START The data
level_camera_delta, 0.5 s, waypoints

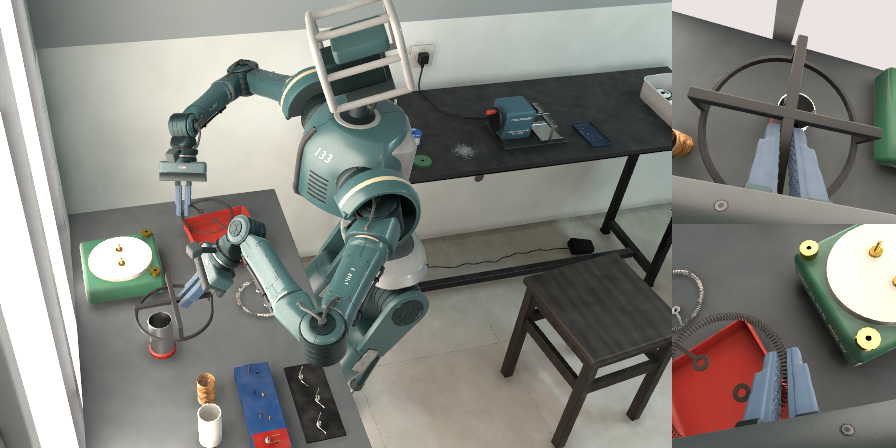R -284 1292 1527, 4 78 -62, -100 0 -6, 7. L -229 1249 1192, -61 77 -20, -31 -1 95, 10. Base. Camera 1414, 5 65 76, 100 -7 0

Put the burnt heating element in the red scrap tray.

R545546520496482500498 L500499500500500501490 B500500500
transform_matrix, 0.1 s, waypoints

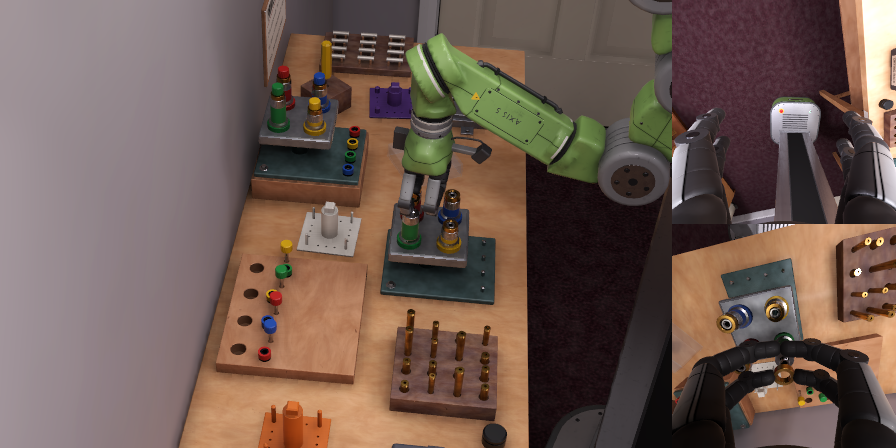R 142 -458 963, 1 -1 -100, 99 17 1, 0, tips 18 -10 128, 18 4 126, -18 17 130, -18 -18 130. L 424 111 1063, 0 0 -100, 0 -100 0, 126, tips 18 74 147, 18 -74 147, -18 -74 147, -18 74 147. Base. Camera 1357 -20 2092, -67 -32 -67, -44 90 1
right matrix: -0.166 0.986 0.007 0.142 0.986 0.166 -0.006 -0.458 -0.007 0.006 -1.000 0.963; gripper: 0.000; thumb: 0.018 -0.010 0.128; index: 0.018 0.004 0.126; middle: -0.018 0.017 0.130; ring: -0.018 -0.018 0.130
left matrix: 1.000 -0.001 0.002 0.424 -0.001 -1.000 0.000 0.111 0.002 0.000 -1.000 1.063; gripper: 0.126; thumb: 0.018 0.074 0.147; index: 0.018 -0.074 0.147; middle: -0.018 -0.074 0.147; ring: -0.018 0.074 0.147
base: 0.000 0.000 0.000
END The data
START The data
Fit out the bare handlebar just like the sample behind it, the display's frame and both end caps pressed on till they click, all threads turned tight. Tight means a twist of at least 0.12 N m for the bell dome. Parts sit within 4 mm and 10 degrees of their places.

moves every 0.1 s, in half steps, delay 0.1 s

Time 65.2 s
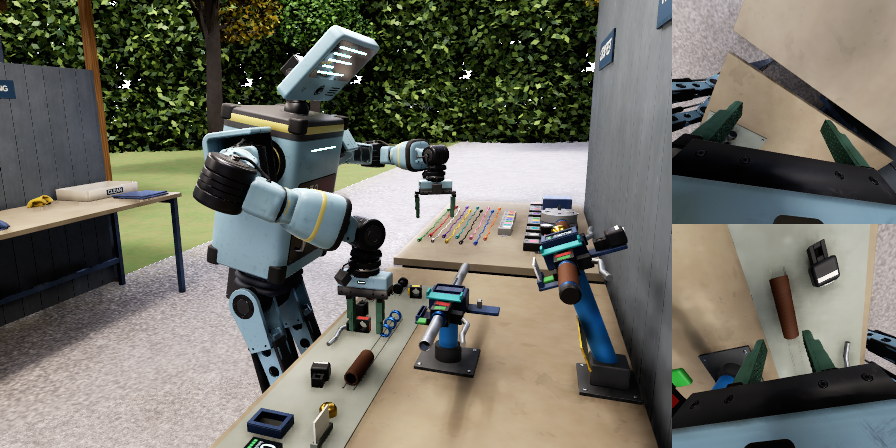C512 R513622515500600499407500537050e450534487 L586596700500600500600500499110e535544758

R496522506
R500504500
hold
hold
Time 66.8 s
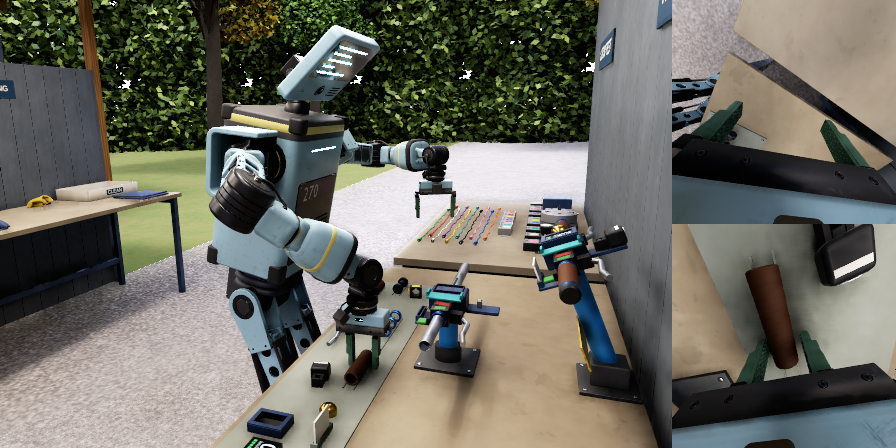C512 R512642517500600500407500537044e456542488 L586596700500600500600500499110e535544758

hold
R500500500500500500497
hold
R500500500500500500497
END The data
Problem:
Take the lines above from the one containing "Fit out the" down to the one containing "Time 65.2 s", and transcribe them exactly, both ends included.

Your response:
Fit out the bare handlebar just like the sample behind it, the display's frame and both end caps pressed on till they click, all threads turned tight. Tight means a twist of at least 0.12 N m for the bell dome. Parts sit within 4 mm and 10 degrees of their places.

moves every 0.1 s, in half steps, delay 0.1 s

Time 65.2 s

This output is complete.